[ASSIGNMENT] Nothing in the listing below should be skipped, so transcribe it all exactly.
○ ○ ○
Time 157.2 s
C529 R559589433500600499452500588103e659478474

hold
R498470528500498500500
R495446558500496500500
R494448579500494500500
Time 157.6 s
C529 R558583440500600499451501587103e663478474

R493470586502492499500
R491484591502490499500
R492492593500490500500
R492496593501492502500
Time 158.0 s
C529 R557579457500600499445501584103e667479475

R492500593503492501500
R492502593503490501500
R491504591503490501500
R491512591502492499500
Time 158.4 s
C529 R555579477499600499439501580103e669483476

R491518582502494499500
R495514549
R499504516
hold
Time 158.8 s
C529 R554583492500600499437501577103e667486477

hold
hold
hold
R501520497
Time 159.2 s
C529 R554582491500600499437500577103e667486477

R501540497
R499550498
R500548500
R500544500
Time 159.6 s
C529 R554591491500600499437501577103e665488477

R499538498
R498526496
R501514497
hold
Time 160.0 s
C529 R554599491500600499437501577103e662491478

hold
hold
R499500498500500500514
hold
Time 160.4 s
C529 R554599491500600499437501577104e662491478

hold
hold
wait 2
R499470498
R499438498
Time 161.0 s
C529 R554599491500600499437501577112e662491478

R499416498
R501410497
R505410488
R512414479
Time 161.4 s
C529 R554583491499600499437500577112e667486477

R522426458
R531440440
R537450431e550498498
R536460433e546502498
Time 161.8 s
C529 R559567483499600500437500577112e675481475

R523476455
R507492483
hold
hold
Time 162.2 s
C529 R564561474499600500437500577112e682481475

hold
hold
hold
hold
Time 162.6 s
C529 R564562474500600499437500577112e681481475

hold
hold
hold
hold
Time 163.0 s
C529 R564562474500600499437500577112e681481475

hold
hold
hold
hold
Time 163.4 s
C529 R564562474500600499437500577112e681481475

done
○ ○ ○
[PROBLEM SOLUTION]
Time 157.2 s
C529 R559589433500600499452500588103e659478474

hold
R498470528500498500500
R495446558500496500500
R494448579500494500500
Time 157.6 s
C529 R558583440500600499451501587103e663478474

R493470586502492499500
R491484591502490499500
R492492593500490500500
R492496593501492502500
Time 158.0 s
C529 R557579457500600499445501584103e667479475

R492500593503492501500
R492502593503490501500
R491504591503490501500
R491512591502492499500
Time 158.4 s
C529 R555579477499600499439501580103e669483476

R491518582502494499500
R495514549
R499504516
hold
Time 158.8 s
C529 R554583492500600499437501577103e667486477

hold
hold
hold
R501520497
Time 159.2 s
C529 R554582491500600499437500577103e667486477

R501540497
R499550498
R500548500
R500544500
Time 159.6 s
C529 R554591491500600499437501577103e665488477

R499538498
R498526496
R501514497
hold
Time 160.0 s
C529 R554599491500600499437501577103e662491478

hold
hold
R499500498500500500514
hold
Time 160.4 s
C529 R554599491500600499437501577104e662491478

hold
hold
wait 2
R499470498
R499438498
Time 161.0 s
C529 R554599491500600499437501577112e662491478

R499416498
R501410497
R505410488
R512414479
Time 161.4 s
C529 R554583491499600499437500577112e667486477

R522426458
R531440440
R537450431e550498498
R536460433e546502498
Time 161.8 s
C529 R559567483499600500437500577112e675481475

R523476455
R507492483
hold
hold
Time 162.2 s
C529 R564561474499600500437500577112e682481475

hold
hold
hold
hold
Time 162.6 s
C529 R564562474500600499437500577112e681481475

hold
hold
hold
hold
Time 163.0 s
C529 R564562474500600499437500577112e681481475

hold
hold
hold
hold
Time 163.4 s
C529 R564562474500600499437500577112e681481475

done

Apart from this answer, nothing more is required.